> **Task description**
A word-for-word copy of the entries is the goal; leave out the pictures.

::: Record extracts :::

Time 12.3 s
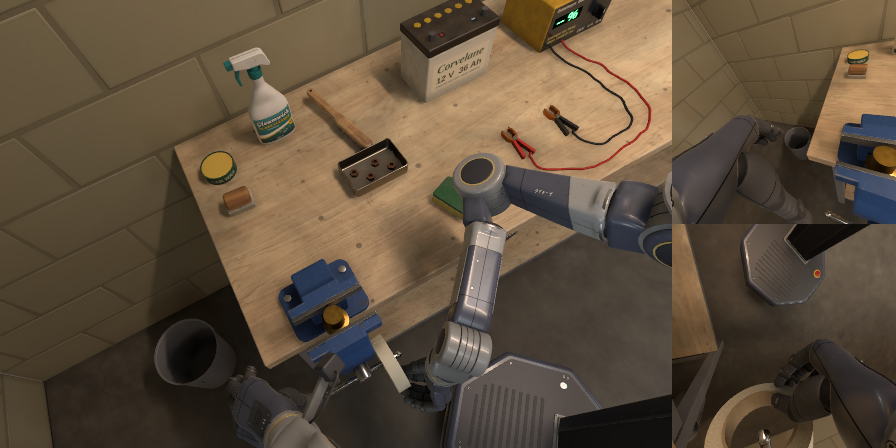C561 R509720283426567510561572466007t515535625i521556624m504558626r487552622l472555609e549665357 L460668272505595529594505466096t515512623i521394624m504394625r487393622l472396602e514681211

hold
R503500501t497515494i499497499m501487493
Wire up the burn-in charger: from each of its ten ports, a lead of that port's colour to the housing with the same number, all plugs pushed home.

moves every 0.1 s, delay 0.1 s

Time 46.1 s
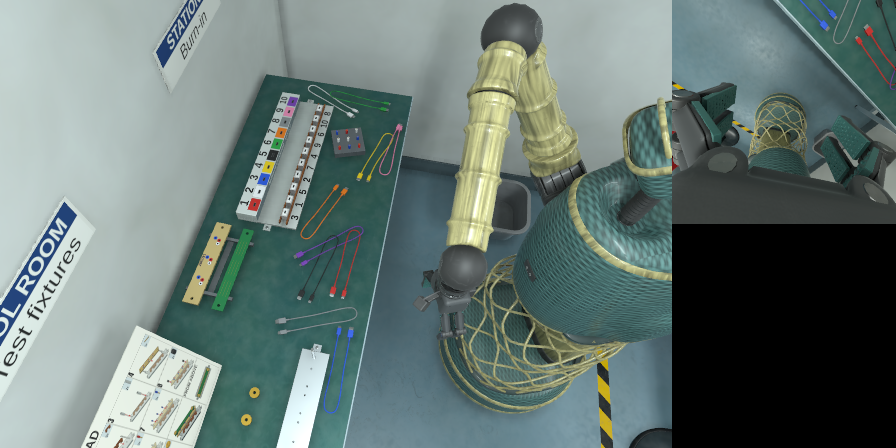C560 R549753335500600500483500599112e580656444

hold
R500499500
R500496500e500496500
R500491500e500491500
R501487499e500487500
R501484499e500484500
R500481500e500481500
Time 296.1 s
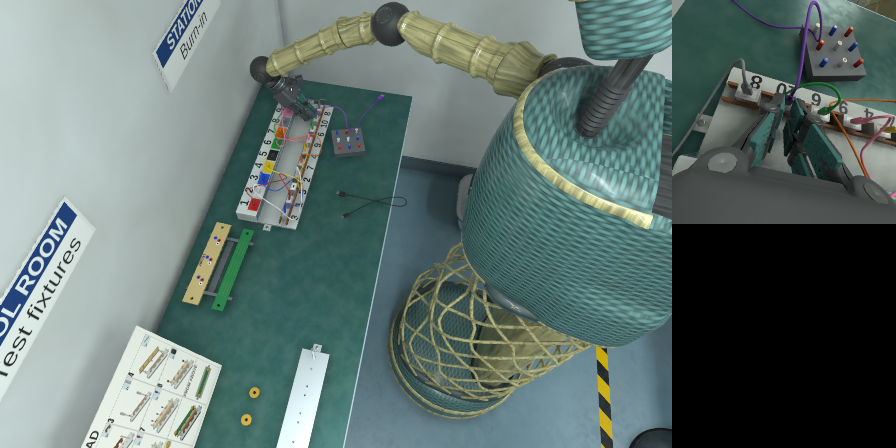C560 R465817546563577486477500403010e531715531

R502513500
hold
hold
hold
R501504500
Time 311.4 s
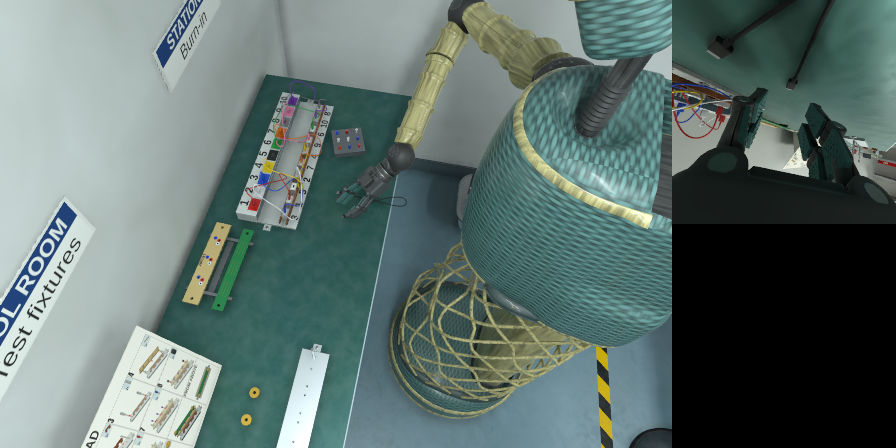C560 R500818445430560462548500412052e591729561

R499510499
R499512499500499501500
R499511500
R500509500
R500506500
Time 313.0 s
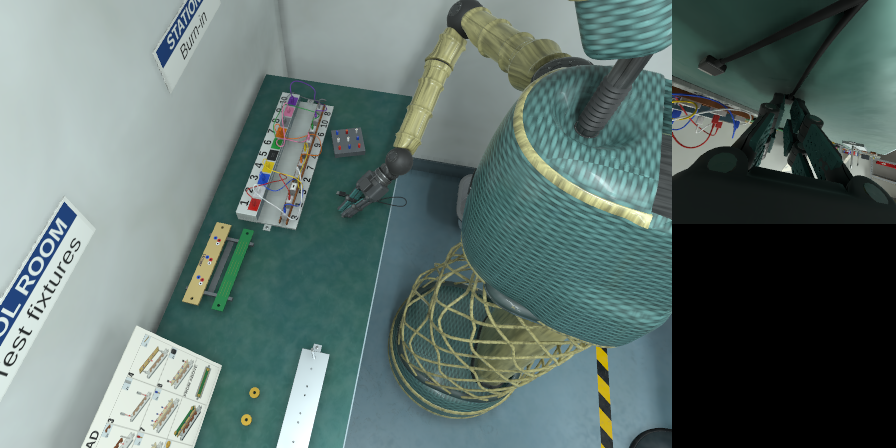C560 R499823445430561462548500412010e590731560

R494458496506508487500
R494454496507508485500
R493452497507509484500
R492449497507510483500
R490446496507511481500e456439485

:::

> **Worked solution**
Time 12.3 s
C561 R509720283426567510561572466007t515535625i521556624m504558626r487552622l472555609e549665357 L460668272505595529594505466096t515512623i521394624m504394625r487393622l472396602e514681211

hold
R503500501t497515494i499497499m501487493
Wire up the burn-in charger: from each of its ten ports, a lead of that port's colour to the housing with the same number, all plugs pushed home.

moves every 0.1 s, delay 0.1 s

Time 46.1 s
C560 R549753335500600500483500599112e580656444

hold
R500499500
R500496500e500496500
R500491500e500491500
R501487499e500487500
R501484499e500484500
R500481500e500481500
Time 296.1 s
C560 R465817546563577486477500403010e531715531

R502513500
hold
hold
hold
R501504500
Time 311.4 s
C560 R500818445430560462548500412052e591729561

R499510499
R499512499500499501500
R499511500
R500509500
R500506500
Time 313.0 s
C560 R499823445430561462548500412010e590731560

R494458496506508487500
R494454496507508485500
R493452497507509484500
R492449497507510483500
R490446496507511481500e456439485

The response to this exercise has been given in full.